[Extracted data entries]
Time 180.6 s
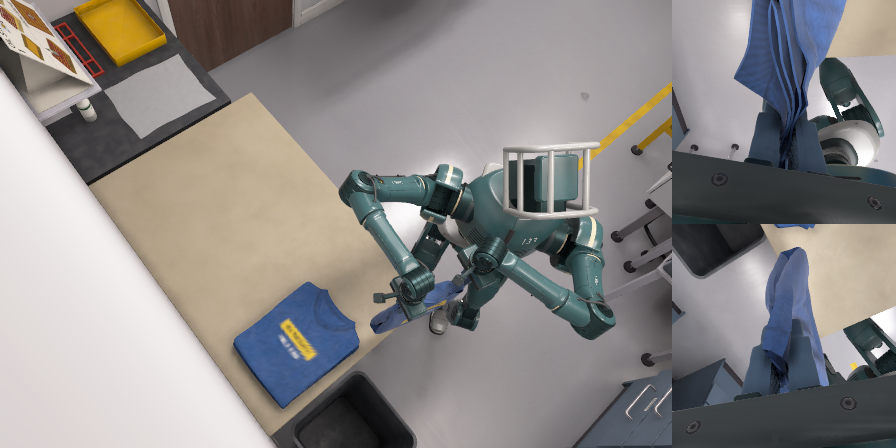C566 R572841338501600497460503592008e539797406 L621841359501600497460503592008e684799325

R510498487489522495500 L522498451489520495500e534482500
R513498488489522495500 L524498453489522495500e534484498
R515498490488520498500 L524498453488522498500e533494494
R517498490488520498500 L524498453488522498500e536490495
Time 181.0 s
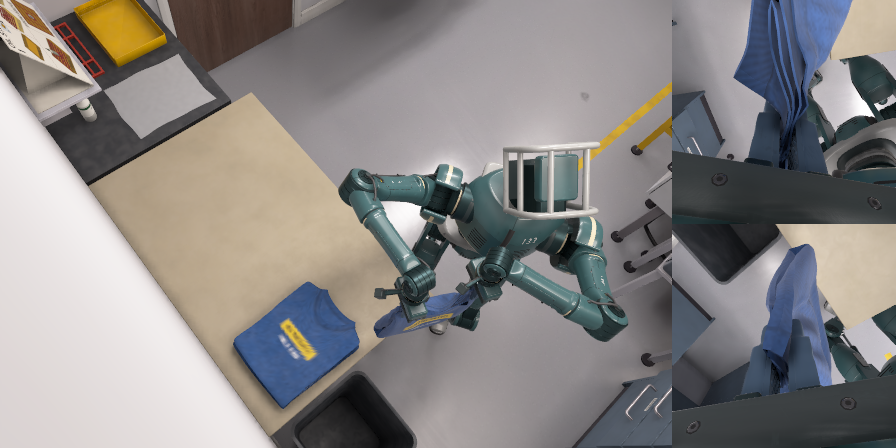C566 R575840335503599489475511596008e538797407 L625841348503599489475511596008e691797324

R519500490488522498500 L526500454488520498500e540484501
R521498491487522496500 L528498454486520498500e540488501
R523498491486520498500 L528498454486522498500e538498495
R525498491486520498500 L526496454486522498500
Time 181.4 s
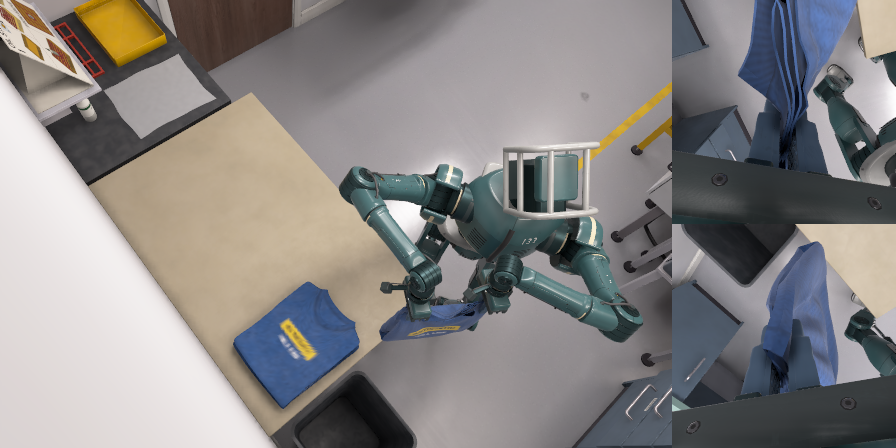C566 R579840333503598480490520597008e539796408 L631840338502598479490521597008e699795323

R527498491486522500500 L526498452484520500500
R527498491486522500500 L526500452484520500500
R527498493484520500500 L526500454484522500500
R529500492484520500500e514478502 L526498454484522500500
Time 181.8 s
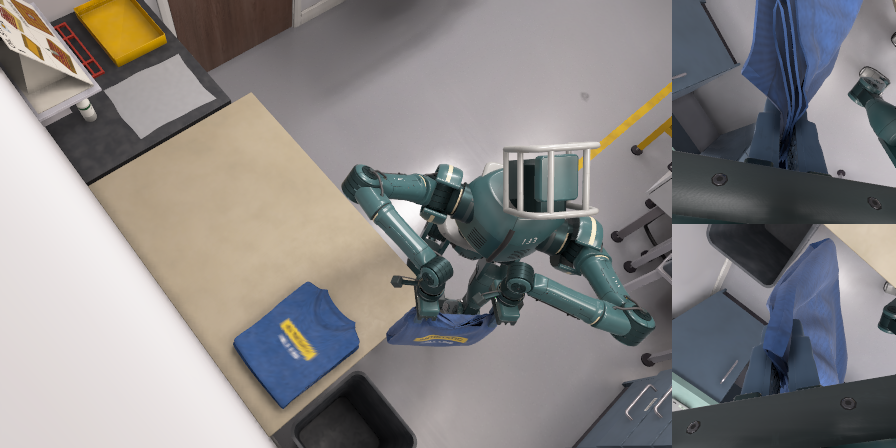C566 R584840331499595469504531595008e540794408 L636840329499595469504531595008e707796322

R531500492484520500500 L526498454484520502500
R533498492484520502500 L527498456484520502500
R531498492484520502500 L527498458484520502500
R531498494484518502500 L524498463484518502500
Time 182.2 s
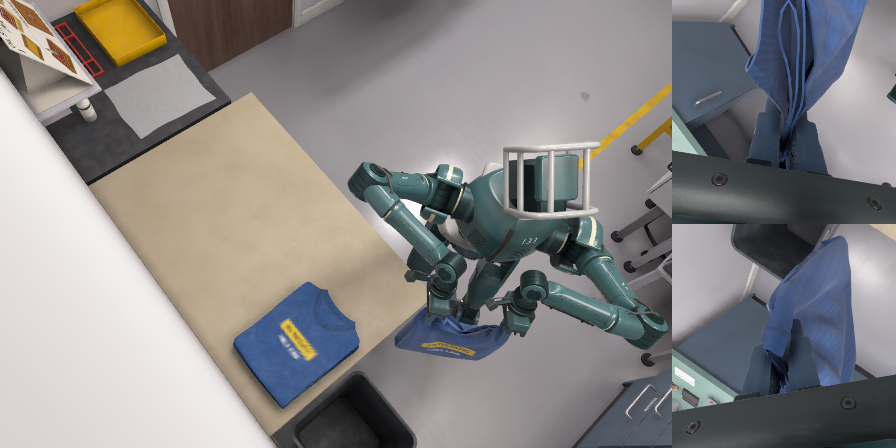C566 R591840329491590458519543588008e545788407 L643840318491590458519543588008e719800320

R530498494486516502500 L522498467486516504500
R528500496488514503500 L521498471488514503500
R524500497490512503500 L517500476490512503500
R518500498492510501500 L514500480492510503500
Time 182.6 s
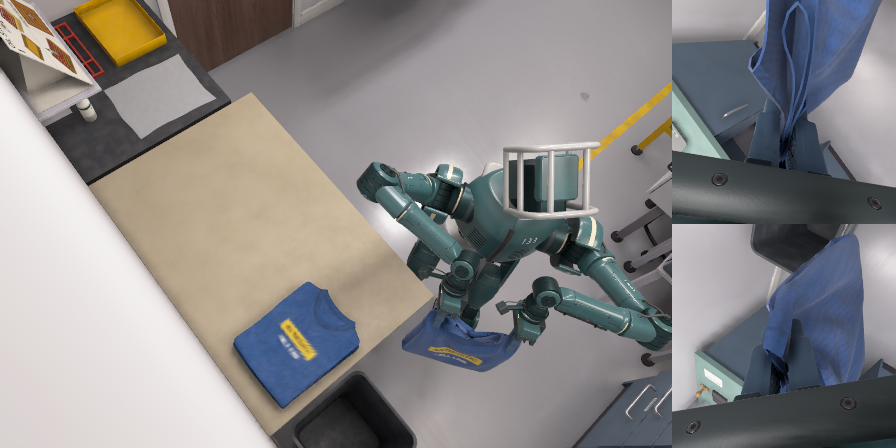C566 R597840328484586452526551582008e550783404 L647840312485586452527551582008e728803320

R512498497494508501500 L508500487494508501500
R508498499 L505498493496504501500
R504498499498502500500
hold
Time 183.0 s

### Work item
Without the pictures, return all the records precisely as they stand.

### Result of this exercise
Time 180.6 s
C566 R572841338501600497460503592008e539797406 L621841359501600497460503592008e684799325

R510498487489522495500 L522498451489520495500e534482500
R513498488489522495500 L524498453489522495500e534484498
R515498490488520498500 L524498453488522498500e533494494
R517498490488520498500 L524498453488522498500e536490495
Time 181.0 s
C566 R575840335503599489475511596008e538797407 L625841348503599489475511596008e691797324

R519500490488522498500 L526500454488520498500e540484501
R521498491487522496500 L528498454486520498500e540488501
R523498491486520498500 L528498454486522498500e538498495
R525498491486520498500 L526496454486522498500
Time 181.4 s
C566 R579840333503598480490520597008e539796408 L631840338502598479490521597008e699795323

R527498491486522500500 L526498452484520500500
R527498491486522500500 L526500452484520500500
R527498493484520500500 L526500454484522500500
R529500492484520500500e514478502 L526498454484522500500
Time 181.8 s
C566 R584840331499595469504531595008e540794408 L636840329499595469504531595008e707796322

R531500492484520500500 L526498454484520502500
R533498492484520502500 L527498456484520502500
R531498492484520502500 L527498458484520502500
R531498494484518502500 L524498463484518502500
Time 182.2 s
C566 R591840329491590458519543588008e545788407 L643840318491590458519543588008e719800320

R530498494486516502500 L522498467486516504500
R528500496488514503500 L521498471488514503500
R524500497490512503500 L517500476490512503500
R518500498492510501500 L514500480492510503500
Time 182.6 s
C566 R597840328484586452526551582008e550783404 L647840312485586452527551582008e728803320

R512498497494508501500 L508500487494508501500
R508498499 L505498493496504501500
R504498499498502500500
hold
Time 183.0 s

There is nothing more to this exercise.